Full digital methods weren’t possible before now, Costello said, but a “10,000 times” increase in computing power since 2000, along with cheap storage methods and an “exponential growth” in the amount of data collected as well as the ability to analyze that data, have made it possible.

Speeding Up Conventional Programs

The Air Force will create digital twins of either existing systems or new systems and seeks to do all the design and shake-out necessary in the virtual world so that only minimum testing is needed in the real world. While the initial model “may take as long” to construct as a real platform, future upgrades and changes will be far quicker and easier.

She said partial digital twin methods are being used on the B-52 re-engining and A-10 re-winging, making it possible to accelerate those programs dramatically.

“We can use E-program mods on a conventional program,” she said. On the A-10, “we did not go and turn the entire A-10 into a digital model, but we took the part we needed, and modeled that.” On the B-52, “we’re … doing digital models for the engines, connections, and the interfaces, but not the entire B-52 [aircraft] per se.” The Air Force is saving “many, many months” on the B-52 re-engining—“a year or more”—and that program is also making use of congressional authorities to pursue rapid prototyping.

“We’ve used a combination of the digital and the mid-tier acquisition authority” to cut time from the project, she said, doing “rapid virtual prototypes, [and] industry [is] doing virtual prototypes of their engines.” The next phase will be to “downselect to a rapid physical prototype, look at those, then move into production.” The B-52 re-engining contractor is slated to be selected in September.

“So it will be … two mid-tier acquisitions and a traditional program after,” she said.

She distinguished between “E-programs,” which are existing systems that can be modified using digital methods, and “E-series” efforts, which will rapidly design and field systems that won’t be kept in the inventory for decades, but perhaps only 12 years or so.
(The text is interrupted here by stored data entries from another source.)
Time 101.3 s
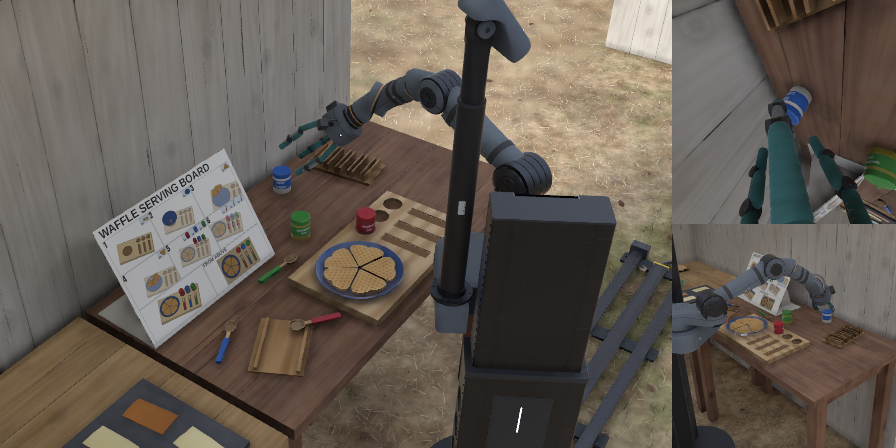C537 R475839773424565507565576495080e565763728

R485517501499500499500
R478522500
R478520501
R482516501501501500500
The Next Generation Air Dominance Program and the T-7 trainer are “E-series” projects, she said. However, the F-15EX, is an “E-program.”
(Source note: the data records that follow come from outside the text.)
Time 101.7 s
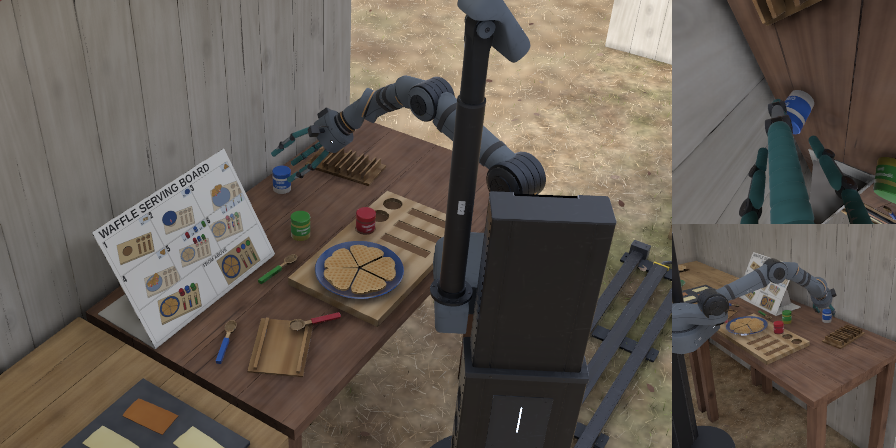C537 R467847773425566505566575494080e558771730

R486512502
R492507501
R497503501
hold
With the T-7, “the results were there” when it was chosen as the next advanced trainer. The project has reduced assembly hours 80 percent and software development “by half.” T-7 went “from computer screen to first flight in 36 months,” added Costello.

Agile software development goes hand in hand with the other digital methods, Costello noted.

Time savers of new programs will be “baked-in” airworthiness, safety, and cyber certifications, she said. This, too, will help change the “culture” of those who insist that extensive—and time consuming—real-world testing is the only way to go.

The Air Force seeks to save the real-world testing only for the things that most require it, she said.

The digital models also will serve as “ground truth” in programs, so that all stakeholders can see the same model, accelerating the time it takes to do design reviews.

The Ground-Based Strategic Deterrent went through “six billion iterations” of configuration trades before the optimum one was selected, Costello said, something never before possible. It is also on schedule, and that fact speaks volumes about the value of the new approach, she asserted.

While some programs—like T-7, GBSD, and NGAD—are performing at a high level, in the Air Force “writ large,” Costello said the progress on a scale of 1-10 is about a two to three.

“We’re at two. We’re just starting our journey. We have a couple programs that are there,” but for the service generally, “we are just … making our plans, getting tools in place, doing our training, teaching people. Maybe we’re a three.”

While the Air Force has “pockets of greatness,” it’s still “on a journey, moving up. We’ve got a ways to go,” Costello said.